If a customer moved between the portions while 1C20 was a single train, but left a bag on the other portion then this is the easiest way to link the portions to find the lost property and the portion they travelled on as they both have the same RSID (SN2305nn). If any of these services ran late or were cancelled you need the RID as this describes the specific run of the service on a particular day for which customers might claim delay-repay compensation. The HEADCODE is largely used by staff for rostering and train consist as it is a short and memorable reference to the service that will be run each day at that time to the same destination.
Meanwhile, the TRAIN-UID is largely important to schedulers as it is only important for timetables. The TRAIN_UID repeats on each day of the same timetable at the same times… but it does change if there is a disruption, strike or new timetable. It is quite a lot more difficult to remember than a HEADCODE. See how these references change within a day and between days:

Historically, these four systems have been archived in different places, and it has not been easy to search the archives by any of these references and automatically find the others. For example, National Rail RTTI Historic does not have the RID and the Historic Performance Service does not However, working with Northern Rail, TransportAPI has brought all these references together in the TAPI Rail Performance managed service… as shown in the Rail Performance Explorer web version below. Clicking the tab at the left opens up on the display of the state of the journey at any chosen point.

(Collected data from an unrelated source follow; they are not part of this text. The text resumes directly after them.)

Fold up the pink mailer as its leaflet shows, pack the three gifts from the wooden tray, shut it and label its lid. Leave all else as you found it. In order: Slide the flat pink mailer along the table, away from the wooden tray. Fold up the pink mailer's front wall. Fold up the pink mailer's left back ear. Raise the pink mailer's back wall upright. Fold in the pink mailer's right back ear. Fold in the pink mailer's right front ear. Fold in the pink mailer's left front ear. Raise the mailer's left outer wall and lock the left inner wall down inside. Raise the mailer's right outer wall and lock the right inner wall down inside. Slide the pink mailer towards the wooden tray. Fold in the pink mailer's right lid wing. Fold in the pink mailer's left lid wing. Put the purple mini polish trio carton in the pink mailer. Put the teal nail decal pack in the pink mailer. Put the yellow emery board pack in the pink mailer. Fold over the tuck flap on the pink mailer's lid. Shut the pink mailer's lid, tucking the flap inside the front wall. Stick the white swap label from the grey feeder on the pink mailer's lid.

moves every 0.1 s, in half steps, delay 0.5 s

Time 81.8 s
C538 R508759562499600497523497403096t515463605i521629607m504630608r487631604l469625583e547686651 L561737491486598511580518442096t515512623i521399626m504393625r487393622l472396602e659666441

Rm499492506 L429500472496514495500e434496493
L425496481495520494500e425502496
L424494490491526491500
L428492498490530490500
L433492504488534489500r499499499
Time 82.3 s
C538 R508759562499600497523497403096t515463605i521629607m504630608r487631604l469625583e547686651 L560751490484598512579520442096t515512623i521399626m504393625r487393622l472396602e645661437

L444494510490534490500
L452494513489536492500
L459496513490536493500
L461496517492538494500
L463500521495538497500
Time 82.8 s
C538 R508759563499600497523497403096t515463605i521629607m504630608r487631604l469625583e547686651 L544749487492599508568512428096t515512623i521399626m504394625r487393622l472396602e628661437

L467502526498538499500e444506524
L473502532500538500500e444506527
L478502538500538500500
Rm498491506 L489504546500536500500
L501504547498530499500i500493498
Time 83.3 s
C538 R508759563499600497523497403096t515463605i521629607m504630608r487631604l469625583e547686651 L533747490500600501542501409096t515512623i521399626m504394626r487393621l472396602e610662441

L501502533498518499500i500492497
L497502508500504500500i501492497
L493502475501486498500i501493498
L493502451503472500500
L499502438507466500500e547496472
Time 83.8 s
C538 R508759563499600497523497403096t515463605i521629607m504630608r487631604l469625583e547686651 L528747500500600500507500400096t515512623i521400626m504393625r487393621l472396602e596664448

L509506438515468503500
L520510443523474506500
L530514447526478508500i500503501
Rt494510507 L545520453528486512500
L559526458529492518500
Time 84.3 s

TAPI Rail Performance managed service can be accessed by API so that web applications, apps and screens can be programmed to run repeated queries or business systems like Salesforce can be designed to pull in the full journey history if there is a customer enquiry. All the historic data is in one place labelled with all 4 references so you don’t have to switch between systems, which is especially useful when the customer is on the line.
Understanding rail referencing systems matters because that is the way to link all aspects of performance together. Consistently below average satisfaction scores in customer surveys can be linked to a variety of different delivery systems each using its own referencing … but without a link between these referencing systems, the causes of performance issues will be harder to find.